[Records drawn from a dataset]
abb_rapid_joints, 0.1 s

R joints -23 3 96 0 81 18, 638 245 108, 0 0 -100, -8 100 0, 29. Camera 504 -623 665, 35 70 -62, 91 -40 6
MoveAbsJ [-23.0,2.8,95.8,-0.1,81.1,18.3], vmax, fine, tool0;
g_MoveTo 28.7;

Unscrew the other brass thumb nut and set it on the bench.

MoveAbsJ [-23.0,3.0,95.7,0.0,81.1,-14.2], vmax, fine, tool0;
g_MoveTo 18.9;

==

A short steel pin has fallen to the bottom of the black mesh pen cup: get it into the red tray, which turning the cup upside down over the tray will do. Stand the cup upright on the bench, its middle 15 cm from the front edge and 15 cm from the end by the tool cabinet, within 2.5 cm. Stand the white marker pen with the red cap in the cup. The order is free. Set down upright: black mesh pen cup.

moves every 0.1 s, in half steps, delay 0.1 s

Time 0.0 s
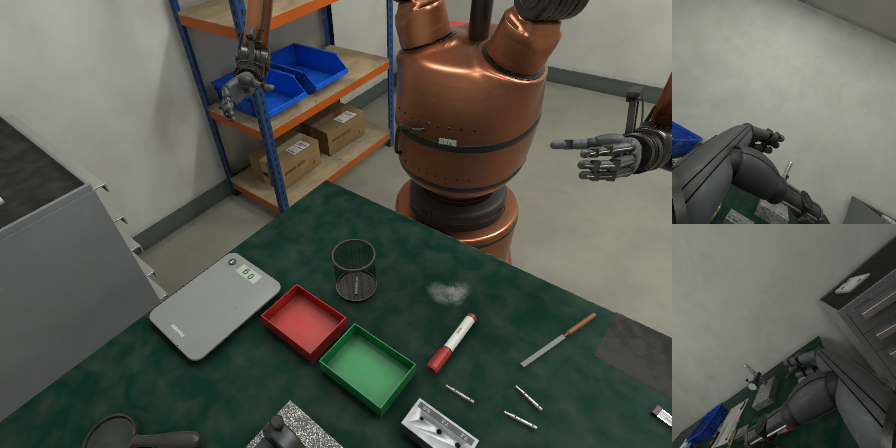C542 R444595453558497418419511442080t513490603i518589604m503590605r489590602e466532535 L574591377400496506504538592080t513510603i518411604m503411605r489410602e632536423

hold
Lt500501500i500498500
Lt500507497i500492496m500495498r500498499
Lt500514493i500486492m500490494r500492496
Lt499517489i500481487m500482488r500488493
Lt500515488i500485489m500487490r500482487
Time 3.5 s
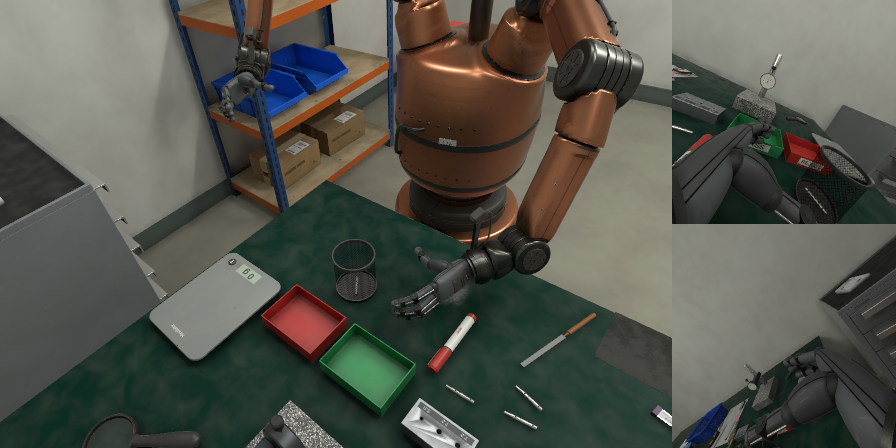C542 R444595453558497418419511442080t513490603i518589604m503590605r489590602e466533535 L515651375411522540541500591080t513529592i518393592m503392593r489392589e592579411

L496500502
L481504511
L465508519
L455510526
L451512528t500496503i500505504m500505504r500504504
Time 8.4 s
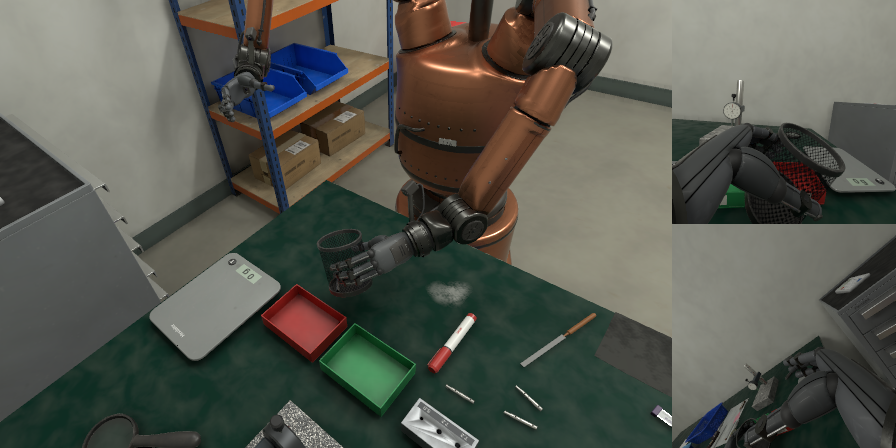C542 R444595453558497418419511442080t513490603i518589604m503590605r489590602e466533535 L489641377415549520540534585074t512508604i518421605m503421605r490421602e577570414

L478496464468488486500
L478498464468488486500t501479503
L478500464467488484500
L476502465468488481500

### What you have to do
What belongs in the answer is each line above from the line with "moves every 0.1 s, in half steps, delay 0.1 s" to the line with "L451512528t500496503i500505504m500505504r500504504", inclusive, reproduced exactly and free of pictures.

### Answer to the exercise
moves every 0.1 s, in half steps, delay 0.1 s

Time 0.0 s
C542 R444595453558497418419511442080t513490603i518589604m503590605r489590602e466532535 L574591377400496506504538592080t513510603i518411604m503411605r489410602e632536423

hold
Lt500501500i500498500
Lt500507497i500492496m500495498r500498499
Lt500514493i500486492m500490494r500492496
Lt499517489i500481487m500482488r500488493
Lt500515488i500485489m500487490r500482487
Time 3.5 s
C542 R444595453558497418419511442080t513490603i518589604m503590605r489590602e466533535 L515651375411522540541500591080t513529592i518393592m503392593r489392589e592579411

L496500502
L481504511
L465508519
L455510526
L451512528t500496503i500505504m500505504r500504504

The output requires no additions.